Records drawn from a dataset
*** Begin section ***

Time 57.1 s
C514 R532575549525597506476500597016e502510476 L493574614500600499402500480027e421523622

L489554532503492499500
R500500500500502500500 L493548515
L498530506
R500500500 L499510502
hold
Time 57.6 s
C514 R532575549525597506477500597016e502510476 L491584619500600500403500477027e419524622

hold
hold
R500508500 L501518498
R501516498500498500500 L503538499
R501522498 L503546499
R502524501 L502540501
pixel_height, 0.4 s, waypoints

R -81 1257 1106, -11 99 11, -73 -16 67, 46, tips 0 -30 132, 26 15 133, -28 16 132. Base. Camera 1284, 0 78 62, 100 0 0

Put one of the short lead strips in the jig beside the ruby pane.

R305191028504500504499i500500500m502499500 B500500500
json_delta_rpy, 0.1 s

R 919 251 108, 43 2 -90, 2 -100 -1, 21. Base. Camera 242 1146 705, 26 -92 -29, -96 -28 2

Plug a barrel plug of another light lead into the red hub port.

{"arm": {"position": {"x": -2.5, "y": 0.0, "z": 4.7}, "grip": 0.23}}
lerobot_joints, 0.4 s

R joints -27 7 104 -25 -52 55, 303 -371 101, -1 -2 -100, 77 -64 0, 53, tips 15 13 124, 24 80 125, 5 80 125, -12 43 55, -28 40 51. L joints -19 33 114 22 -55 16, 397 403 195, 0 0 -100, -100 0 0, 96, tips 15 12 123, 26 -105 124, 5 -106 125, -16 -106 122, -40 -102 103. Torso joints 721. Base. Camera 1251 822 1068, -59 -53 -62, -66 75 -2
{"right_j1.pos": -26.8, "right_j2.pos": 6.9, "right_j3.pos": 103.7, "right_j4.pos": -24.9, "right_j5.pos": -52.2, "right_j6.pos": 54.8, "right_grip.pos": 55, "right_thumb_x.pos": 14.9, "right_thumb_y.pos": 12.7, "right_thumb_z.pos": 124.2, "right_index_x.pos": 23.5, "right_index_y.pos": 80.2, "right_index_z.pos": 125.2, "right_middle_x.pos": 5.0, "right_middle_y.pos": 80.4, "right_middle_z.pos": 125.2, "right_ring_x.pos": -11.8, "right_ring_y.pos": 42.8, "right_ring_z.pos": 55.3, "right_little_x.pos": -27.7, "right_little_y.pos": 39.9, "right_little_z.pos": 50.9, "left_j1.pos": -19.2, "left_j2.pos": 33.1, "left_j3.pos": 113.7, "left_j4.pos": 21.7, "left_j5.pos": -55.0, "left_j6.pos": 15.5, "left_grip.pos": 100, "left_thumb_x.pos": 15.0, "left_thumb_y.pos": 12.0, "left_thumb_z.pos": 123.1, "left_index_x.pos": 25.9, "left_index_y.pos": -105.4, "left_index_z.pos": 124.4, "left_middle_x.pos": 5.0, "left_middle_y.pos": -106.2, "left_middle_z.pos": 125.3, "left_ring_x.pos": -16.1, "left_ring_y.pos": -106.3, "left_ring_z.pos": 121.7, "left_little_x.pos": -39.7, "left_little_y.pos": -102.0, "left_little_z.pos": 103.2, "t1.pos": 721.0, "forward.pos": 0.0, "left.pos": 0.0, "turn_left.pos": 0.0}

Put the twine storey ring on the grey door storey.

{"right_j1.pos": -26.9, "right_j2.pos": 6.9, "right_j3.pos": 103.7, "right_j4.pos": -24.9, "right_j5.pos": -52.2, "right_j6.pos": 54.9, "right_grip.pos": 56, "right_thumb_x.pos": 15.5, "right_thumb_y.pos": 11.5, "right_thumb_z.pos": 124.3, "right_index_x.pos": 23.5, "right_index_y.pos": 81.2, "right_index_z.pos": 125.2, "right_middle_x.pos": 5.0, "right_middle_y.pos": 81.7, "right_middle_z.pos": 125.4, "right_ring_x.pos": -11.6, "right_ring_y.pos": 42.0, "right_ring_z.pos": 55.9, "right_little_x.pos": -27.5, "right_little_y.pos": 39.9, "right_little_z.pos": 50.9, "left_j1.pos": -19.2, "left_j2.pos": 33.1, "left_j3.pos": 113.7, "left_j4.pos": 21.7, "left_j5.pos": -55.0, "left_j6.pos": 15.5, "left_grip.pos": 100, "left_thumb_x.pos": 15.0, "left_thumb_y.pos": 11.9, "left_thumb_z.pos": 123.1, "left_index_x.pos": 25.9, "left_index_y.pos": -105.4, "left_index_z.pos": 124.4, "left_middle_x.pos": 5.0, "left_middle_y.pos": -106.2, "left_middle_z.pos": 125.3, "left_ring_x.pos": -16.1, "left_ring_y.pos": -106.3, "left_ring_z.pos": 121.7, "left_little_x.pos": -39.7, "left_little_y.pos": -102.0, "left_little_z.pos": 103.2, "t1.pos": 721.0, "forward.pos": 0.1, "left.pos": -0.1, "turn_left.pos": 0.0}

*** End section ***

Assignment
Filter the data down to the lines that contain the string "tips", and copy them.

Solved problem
R -81 1257 1106, -11 99 11, -73 -16 67, 46, tips 0 -30 132, 26 15 133, -28 16 132. Base. Camera 1284, 0 78 62, 100 0 0
R joints -27 7 104 -25 -52 55, 303 -371 101, -1 -2 -100, 77 -64 0, 53, tips 15 13 124, 24 80 125, 5 80 125, -12 43 55, -28 40 51. L joints -19 33 114 22 -55 16, 397 403 195, 0 0 -100, -100 0 0, 96, tips 15 12 123, 26 -105 124, 5 -106 125, -16 -106 122, -40 -102 103. Torso joints 721. Base. Camera 1251 822 1068, -59 -53 -62, -66 75 -2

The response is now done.